6 Darum befahl Pharao desselben Tages den Vögten des Volks und ihren Amtleuten und sprach:
7 Ihr sollt dem Volk nicht mehr Stroh sammeln und geben, daß sie Ziegel machen wie bisher; laßt sie selbst hingehen, und Stroh zusammenlesen,
8 und die Zahl der Ziegel, die sie bisher gemacht haben, sollt ihr ihnen gleichwohl auflegen und nichts mindern; denn sie gehen müßig, darum schreien sie und sprechen: Wir wollen hinziehen und unserm Gott opfern.
9 Man drücke die Leute mit Arbeit, daß sie zu schaffen haben und sich nicht kehren an falsche Rede.
10 Da gingen die Vögte des Volkes und ihre Amtleute aus und sprachen zum Volk: So spricht Pharao: Man wird euch kein Stroh geben;
11 geht ihr selbst hin und sammelt euch Stroh, wo ihr's findet; aber von eurer Arbeit soll nichts gemindert werden.
12 Da zerstreute sich das Volk ins ganze Land Ägypten, daß es Stoppeln sammelte, damit sie Stroh hätten.
13 Und die Vögte trieben sie und sprachen: Erfüllet euer Tagewerk, gleich als da ihr Stroh hattet.
14 Und die Amtleute der Kinder Israel, welche die Vögte Pharaos über sie gesetzt hatten, wurden geschlagen, und ward zu ihnen gesagt: Warum habt ihr weder heute noch gestern euer gesetztes Tagewerk getan wie bisher?

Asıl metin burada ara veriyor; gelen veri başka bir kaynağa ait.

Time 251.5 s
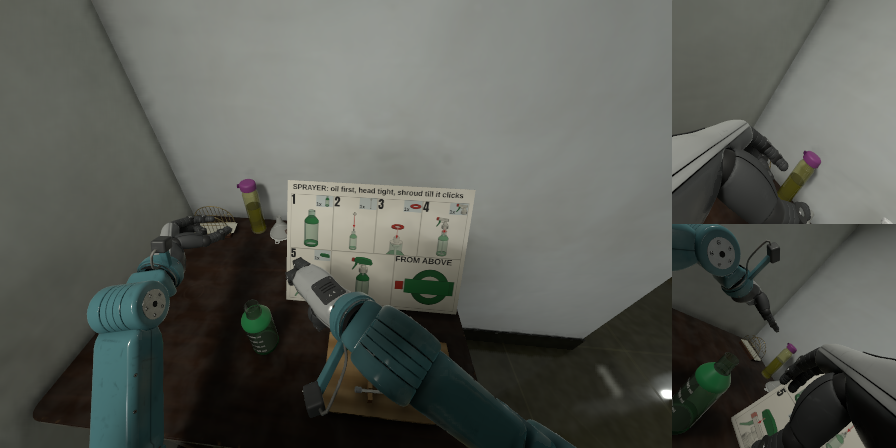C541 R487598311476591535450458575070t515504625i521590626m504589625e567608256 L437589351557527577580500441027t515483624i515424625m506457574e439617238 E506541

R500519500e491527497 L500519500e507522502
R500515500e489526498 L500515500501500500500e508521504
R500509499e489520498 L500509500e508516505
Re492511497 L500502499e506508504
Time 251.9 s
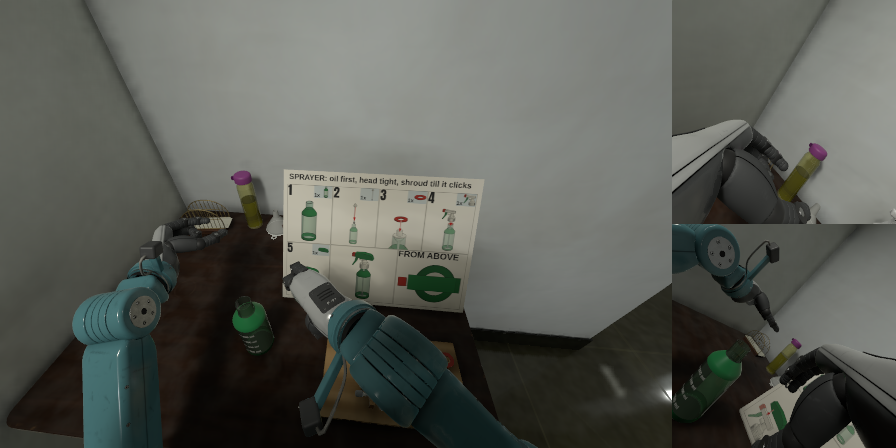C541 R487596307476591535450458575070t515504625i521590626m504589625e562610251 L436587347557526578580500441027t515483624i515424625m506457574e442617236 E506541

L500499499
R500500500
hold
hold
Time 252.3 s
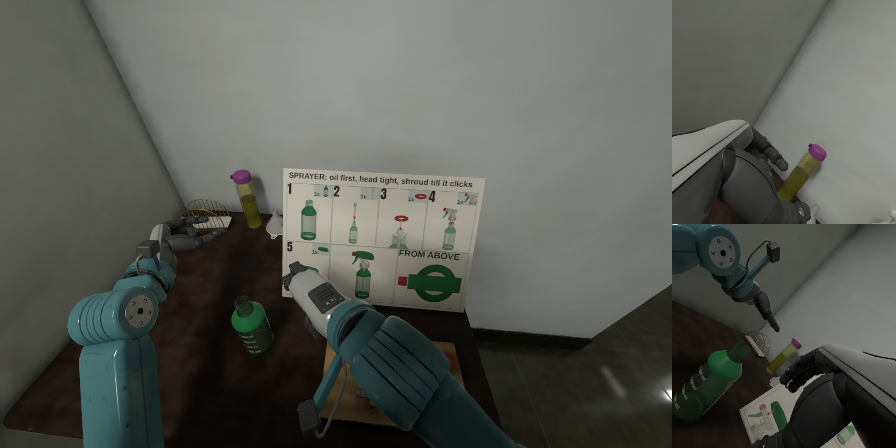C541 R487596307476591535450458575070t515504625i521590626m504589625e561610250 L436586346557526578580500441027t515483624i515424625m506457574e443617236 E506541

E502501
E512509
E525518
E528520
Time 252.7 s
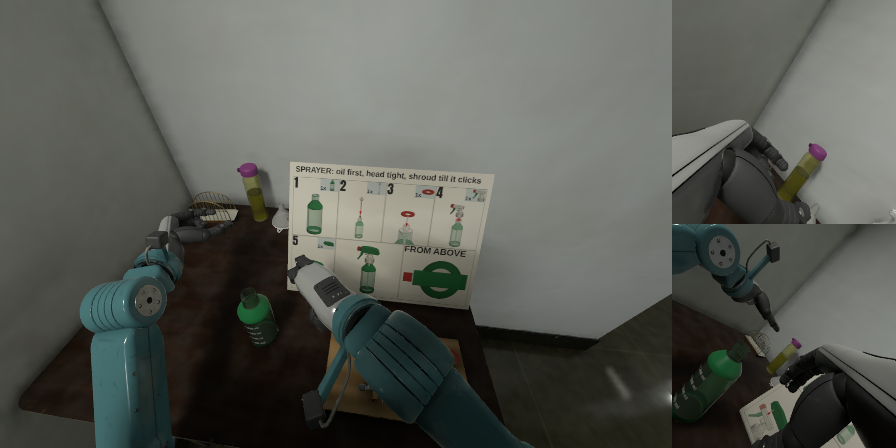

15 Da gingen hinein die Amtleute der Kinder Israel und schrien zu Pharao: Warum willst du mit deinen Knechten also fahren?
16 Man gibt den Knechten kein Stroh, und sie sollen die Ziegel machen, die uns bestimmt sind; siehe deine Knechte werden geschlagen, und dein Volk muß schuldig sein.

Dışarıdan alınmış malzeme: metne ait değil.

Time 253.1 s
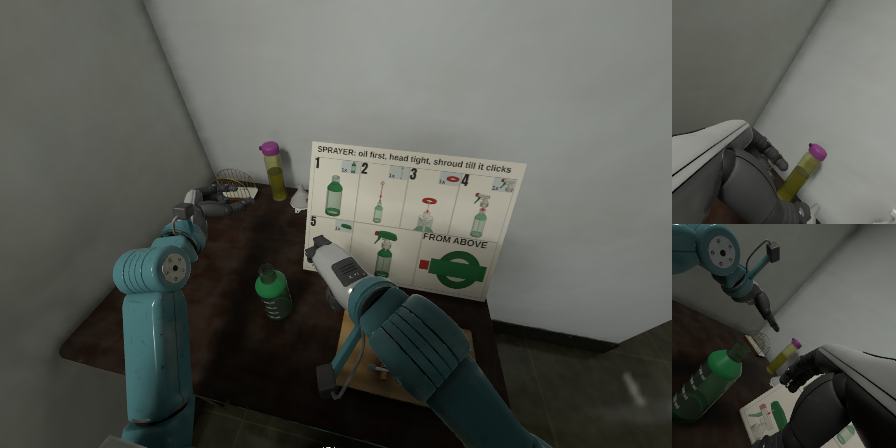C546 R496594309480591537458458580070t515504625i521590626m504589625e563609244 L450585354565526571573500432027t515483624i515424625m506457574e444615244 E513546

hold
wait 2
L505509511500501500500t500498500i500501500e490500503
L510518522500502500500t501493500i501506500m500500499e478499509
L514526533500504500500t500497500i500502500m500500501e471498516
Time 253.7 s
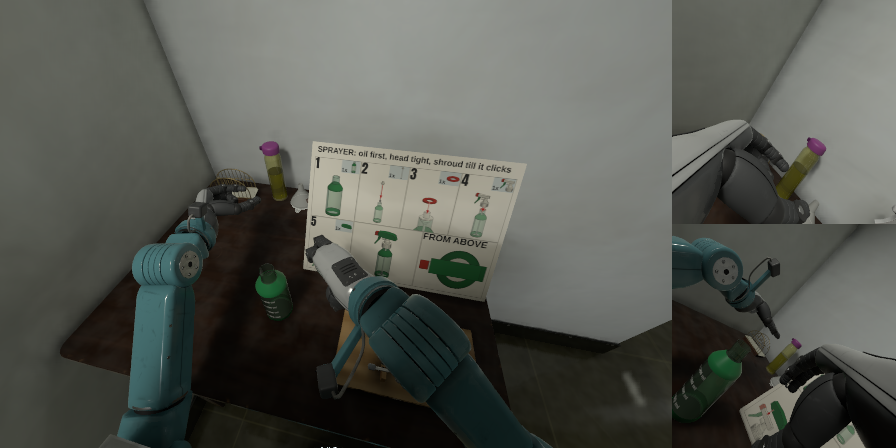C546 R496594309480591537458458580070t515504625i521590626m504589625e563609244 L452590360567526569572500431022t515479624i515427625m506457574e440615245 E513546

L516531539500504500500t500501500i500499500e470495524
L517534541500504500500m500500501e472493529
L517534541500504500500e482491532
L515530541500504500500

17 Pharao sprach: Ihr seid müßig, müßig seid ihr; darum sprecht ihr: Wir wollen hinziehen und dem HERRN opfern.
18 So gehet nun hin und frönt; Stroh soll man euch nicht geben, aber die Anzahl der Ziegel sollt ihr schaffen.
19 Da sahen die Amtleute der Kinder Israel, daß es ärger ward, weil man sagte: Ihr sollt nichts mindern von dem Tagewerk an den Ziegeln.
20 Und da sie von Pharao gingen, begegneten sie Mose und Aaron und traten ihnen entgegen
21 und sprachen zu ihnen: Der HERR sehe auf euch und richte es, daß ihr unsern Geruch habt stinkend gemacht vor Pharao und seinen Knechten und habt ihnen das Schwert in die Hände gegeben, uns zu töten.
22 Mose aber kam wieder zu dem HERRN und sprach: HERR, warum tust du so übel an diesem Volk? Warum hast du mich hergesandt?
23 Denn seit dem, daß ich hineingegangen bin zu Pharao, mit ihm zu reden in deinem Namen, hat er das Volk noch härter geplagt, und du hast dein Volk nicht errettet.